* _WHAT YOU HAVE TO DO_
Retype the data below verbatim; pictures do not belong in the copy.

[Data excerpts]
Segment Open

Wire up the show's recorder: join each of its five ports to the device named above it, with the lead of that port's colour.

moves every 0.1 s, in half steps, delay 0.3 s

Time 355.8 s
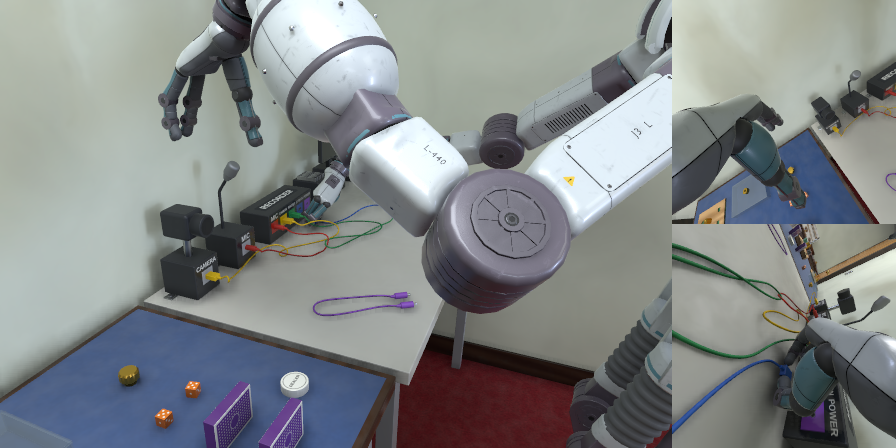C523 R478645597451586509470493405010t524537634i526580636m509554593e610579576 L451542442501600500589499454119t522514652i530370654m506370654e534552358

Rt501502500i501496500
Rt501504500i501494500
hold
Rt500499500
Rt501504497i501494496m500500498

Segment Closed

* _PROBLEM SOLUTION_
Wire up the show's recorder: join each of its five ports to the device named above it, with the lead of that port's colour.

moves every 0.1 s, in half steps, delay 0.3 s

Time 355.8 s
C523 R478645597451586509470493405010t524537634i526580636m509554593e610579576 L451542442501600500589499454119t522514652i530370654m506370654e534552358

Rt501502500i501496500
Rt501504500i501494500
hold
Rt500499500
Rt501504497i501494496m500500498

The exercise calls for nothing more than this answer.